Shai Avivi and Rona Lipaz-Michael were again cast as a married couple, having last played an on-screen couple in 2004 for the series, The Bourgeoisie (HaBurganim).

In 2026, Michael Aloni and Ran Danker were cast in the second season of the show.

==Release==
The series in its original format (in Hebrew with subtitles) has been sold internationally for broadcast on network and pay television, as well as streaming services.

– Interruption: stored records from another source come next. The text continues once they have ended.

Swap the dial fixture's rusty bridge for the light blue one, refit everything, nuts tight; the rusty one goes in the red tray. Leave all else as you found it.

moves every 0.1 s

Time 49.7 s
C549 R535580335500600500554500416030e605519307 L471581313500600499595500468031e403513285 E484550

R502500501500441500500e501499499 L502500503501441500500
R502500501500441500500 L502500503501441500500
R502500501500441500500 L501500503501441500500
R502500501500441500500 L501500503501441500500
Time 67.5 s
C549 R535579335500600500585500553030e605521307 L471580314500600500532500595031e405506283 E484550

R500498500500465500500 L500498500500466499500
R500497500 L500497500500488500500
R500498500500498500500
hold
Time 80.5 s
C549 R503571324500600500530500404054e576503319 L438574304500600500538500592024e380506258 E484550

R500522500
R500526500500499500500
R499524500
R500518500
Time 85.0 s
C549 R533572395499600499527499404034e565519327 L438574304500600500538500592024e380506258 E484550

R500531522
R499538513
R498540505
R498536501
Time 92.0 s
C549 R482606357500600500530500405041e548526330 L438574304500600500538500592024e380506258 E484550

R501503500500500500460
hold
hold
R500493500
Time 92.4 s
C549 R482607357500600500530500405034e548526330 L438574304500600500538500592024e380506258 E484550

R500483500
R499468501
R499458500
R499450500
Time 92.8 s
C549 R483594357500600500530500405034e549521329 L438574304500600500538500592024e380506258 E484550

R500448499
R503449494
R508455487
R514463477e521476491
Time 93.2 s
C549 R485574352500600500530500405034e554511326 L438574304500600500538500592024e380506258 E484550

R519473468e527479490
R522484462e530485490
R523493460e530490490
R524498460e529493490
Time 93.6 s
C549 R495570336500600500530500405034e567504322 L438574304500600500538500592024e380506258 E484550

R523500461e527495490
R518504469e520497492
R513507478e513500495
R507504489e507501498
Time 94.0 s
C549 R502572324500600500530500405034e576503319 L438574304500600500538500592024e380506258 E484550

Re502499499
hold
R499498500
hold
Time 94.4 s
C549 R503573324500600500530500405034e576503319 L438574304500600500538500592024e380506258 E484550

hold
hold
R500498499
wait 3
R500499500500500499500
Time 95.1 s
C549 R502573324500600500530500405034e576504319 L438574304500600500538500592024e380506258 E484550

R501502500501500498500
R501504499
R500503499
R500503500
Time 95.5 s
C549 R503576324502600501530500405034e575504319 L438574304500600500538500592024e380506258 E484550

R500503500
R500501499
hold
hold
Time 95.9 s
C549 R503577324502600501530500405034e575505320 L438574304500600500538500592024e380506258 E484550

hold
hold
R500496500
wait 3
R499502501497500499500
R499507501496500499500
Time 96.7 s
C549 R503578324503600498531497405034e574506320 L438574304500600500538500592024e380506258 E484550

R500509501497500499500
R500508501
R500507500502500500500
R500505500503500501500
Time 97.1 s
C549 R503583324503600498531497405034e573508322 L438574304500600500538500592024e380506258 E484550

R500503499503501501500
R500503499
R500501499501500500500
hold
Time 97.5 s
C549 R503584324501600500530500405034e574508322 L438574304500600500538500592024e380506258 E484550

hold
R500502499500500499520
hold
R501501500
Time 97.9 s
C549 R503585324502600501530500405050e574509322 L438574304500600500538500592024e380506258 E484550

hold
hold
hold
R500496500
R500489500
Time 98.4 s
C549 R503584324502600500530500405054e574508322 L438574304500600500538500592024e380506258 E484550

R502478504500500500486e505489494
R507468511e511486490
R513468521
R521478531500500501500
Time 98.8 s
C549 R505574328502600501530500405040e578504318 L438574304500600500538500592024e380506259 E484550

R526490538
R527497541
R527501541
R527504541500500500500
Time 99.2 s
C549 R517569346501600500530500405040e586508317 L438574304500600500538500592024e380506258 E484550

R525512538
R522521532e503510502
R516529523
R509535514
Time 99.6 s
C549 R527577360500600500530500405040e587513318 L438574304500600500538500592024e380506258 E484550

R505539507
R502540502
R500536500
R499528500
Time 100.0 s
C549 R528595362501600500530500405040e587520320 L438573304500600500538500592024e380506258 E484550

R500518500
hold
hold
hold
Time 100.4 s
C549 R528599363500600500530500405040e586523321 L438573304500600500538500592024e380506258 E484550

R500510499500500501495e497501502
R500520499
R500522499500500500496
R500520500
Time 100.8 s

Months after its broadcast on Keshet 12, it began streaming on Netflix in Israel on 25 May 2025.

==Reception==
Preview episodes of the first season were praised by critics in Israel. Hannah Brown of The Jerusalem Post described the show as an "escapist treat" and praising the casting: "The real draw here is getting to watch some of Israel’s most appealing actors." The season was also praised in a review published by Yedioth Ahronoth, noting that it deftly delivers the romantic comedy genre: "does it right and does it well and manages to survive the minefield that is a romantic comedy." The review continued to highlight the "polished and witty writing" of Gross, the pleasant set design and Tzur's "light and self-aware" direction.

==Adaptations==
In December 2025, it was announced that Sony Pictures Television will develop a U.S. remake of the show in English, with Dana Fox as showrunner.

In 2025, it was also announced that Greece is developing an adaptation of the series in the Greek language, while Keshet Germany is also developing a local adaptation.